Heat Changes Everything
With daytime temperatures pushing into the 40°C range and warm, humid nights, hydration becomes the top priority. Heavy sweat losses mean athletes must consistently replace fluids throughout the event.
Key practical strategies included:
- Drinking regularly rather than waiting for thirst
- Changing into dry clothing between legs
- Cooling the body before the next run
- Monitoring signs of dehydration
Even with careful planning, mild dehydration can still occur in such conditions, which highlights how demanding these events are on the body.
Keeping Energy Stable
Because runners may have only 90–120 minutes between segments, nutrition needs to be simple, quick, and easy to digest. The focus is on maintaining stable blood sugar rather than chasing quick spikes.
Effective fueling approaches included:
- Isotonic hydration drinks for steady energy
- Fruit purée pouches for natural carbohydrates
- Small amounts of easy-to-tolerate snacks
- Warm broth or clear soup for fluids and sodium
- Occasional quick carbs like dates when energy dipped
The goal is not to eat large meals but to top up energy consistently without upsetting the stomach.
Recovery Between Segments
Unlike single-stage races, relay formats require repeated warm-up and cool-down cycles. Muscles can stiffen quickly once the body cools, especially after the 30–40 km mark.
Helpful recovery habits included:
- Drying off and changing clothes promptly
- Light mobility work between runs
- Using portable muscle rollers
- Continuing to hydrate and refuel immediately after each leg
These small actions help runners stay supple and ready for the next effort.
Staying Sharp Through the Night
Technical trail sections in darkness add another layer of difficulty.
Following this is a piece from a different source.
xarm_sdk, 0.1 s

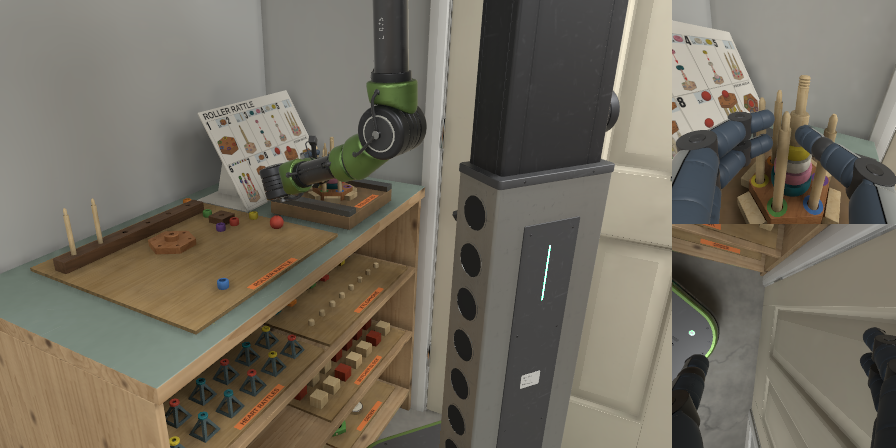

Limited visibility demands concentration, careful foot placement, and mental alertness. Some athletes use caffeine strategically to maintain focus during overnight segments.
Plan — But Know Your Body
One clear takeaway is that nutrition planning matters, but personal experience matters just as much. Athletes who understand their own digestion, sweat rate, and energy needs can adapt more effectively on race day.
For anyone considering a long-distance trail relay:
- Test your fueling strategy in training
- Practise running at different times of day
- Prepare for heat management
- Keep nutrition simple and familiar
- Prioritise consistent hydration
Why Trail Relays Are So Addictive
Despite the challenges — heat, sleep deprivation, and constant transitions — multi-stage trail events offer a unique team experience. The mix of endurance, strategy, and adventure keeps many athletes coming back for more.
With the right preparation, smart nutrition, and solid recovery habits, these demanding events become not only manageable but deeply rewarding.